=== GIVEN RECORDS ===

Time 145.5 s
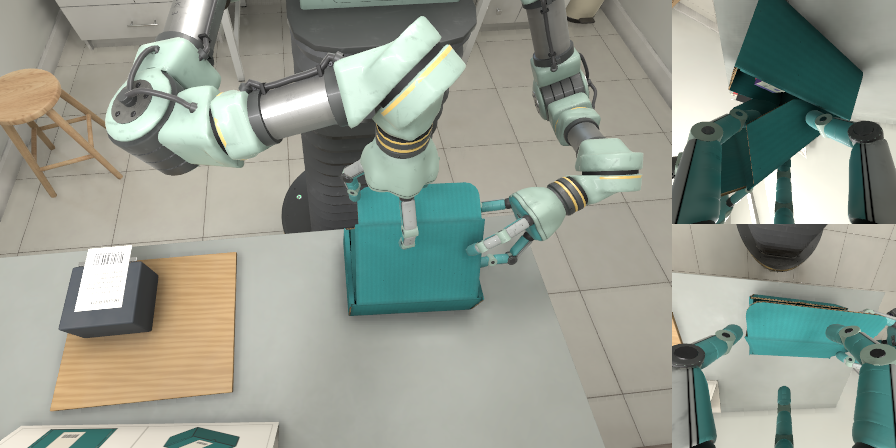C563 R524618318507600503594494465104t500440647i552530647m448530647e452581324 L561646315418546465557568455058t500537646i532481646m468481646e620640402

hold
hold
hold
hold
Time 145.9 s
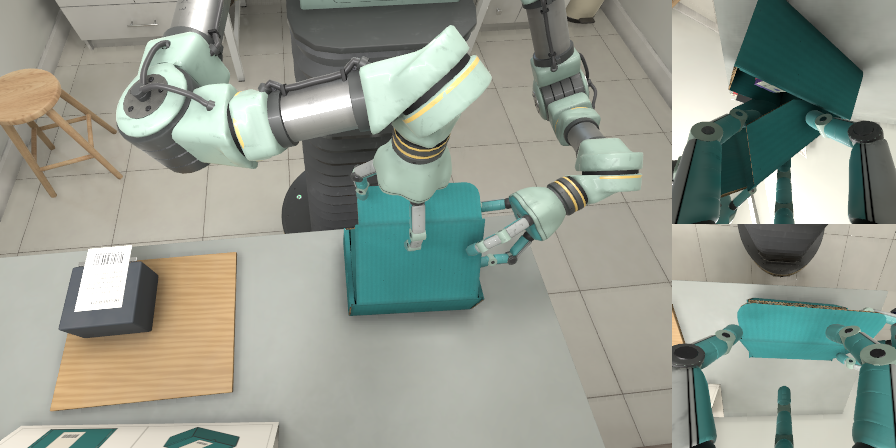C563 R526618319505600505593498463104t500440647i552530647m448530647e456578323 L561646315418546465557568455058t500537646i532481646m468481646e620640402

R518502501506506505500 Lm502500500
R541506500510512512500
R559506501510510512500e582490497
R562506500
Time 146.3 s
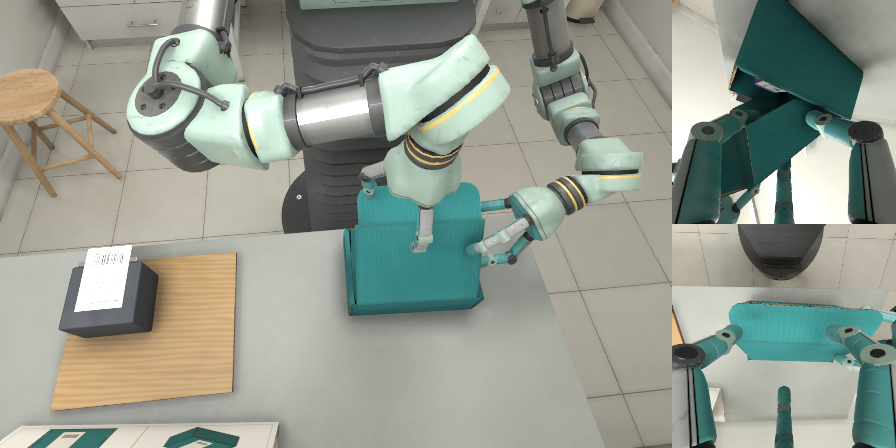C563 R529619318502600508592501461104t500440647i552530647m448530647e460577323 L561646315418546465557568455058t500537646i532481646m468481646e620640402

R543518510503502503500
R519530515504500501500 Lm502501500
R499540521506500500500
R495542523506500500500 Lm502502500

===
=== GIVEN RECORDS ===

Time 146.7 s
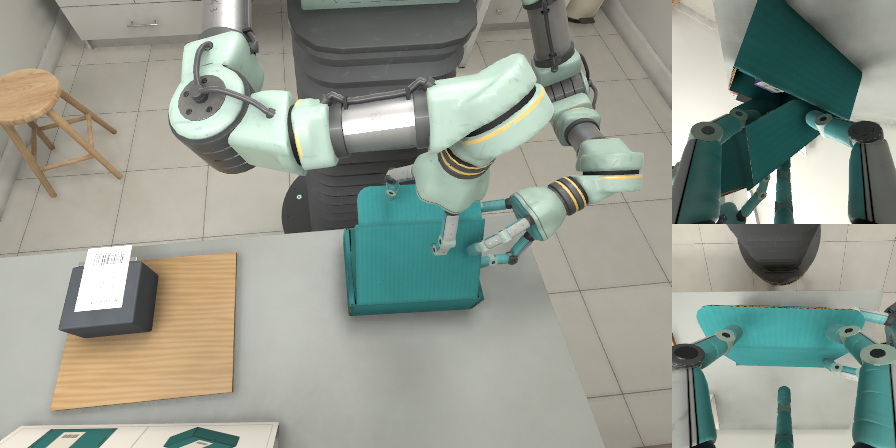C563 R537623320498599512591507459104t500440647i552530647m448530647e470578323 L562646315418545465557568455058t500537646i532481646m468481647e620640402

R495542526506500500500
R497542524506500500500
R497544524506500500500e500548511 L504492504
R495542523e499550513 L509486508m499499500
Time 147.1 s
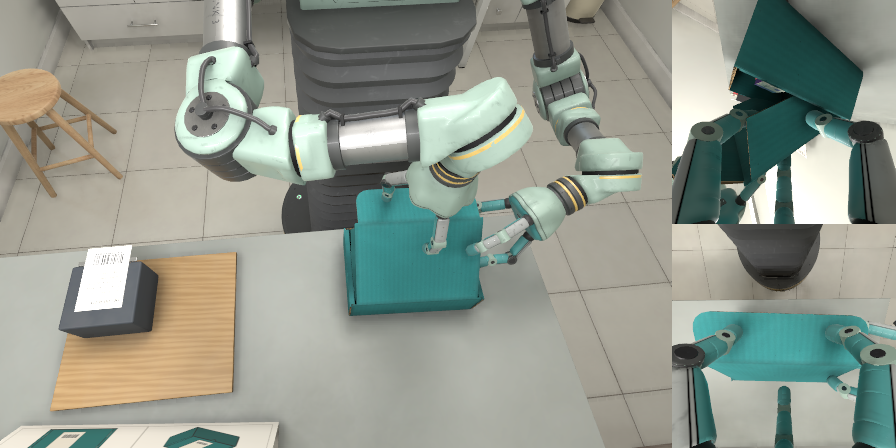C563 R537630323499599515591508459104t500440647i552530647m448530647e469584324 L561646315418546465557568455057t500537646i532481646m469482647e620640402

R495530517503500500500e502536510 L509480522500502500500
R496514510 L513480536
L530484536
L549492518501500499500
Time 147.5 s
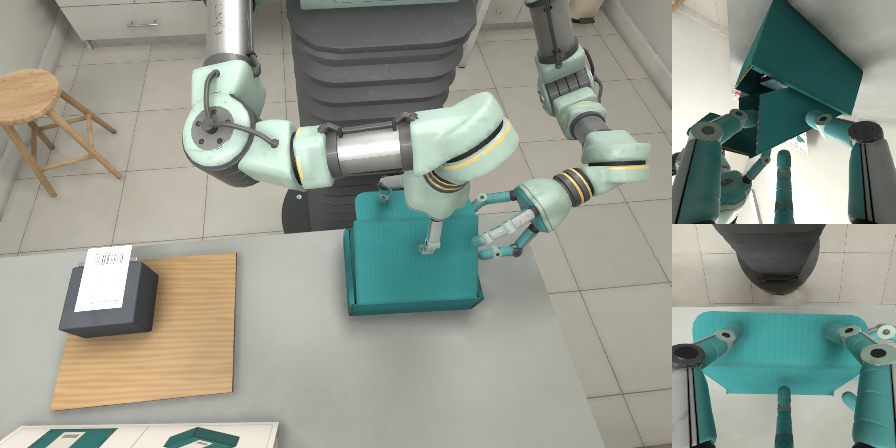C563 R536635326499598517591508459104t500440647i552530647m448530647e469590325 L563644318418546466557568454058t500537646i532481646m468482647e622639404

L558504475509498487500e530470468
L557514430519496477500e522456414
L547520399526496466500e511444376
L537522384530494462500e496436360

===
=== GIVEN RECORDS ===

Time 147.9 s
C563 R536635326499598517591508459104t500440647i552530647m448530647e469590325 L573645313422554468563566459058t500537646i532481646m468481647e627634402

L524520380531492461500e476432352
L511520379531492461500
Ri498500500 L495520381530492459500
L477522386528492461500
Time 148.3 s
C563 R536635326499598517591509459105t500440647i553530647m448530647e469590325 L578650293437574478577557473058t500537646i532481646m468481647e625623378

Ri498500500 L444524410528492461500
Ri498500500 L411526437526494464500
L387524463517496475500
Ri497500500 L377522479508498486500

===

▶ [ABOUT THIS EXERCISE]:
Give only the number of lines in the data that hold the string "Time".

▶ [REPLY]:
8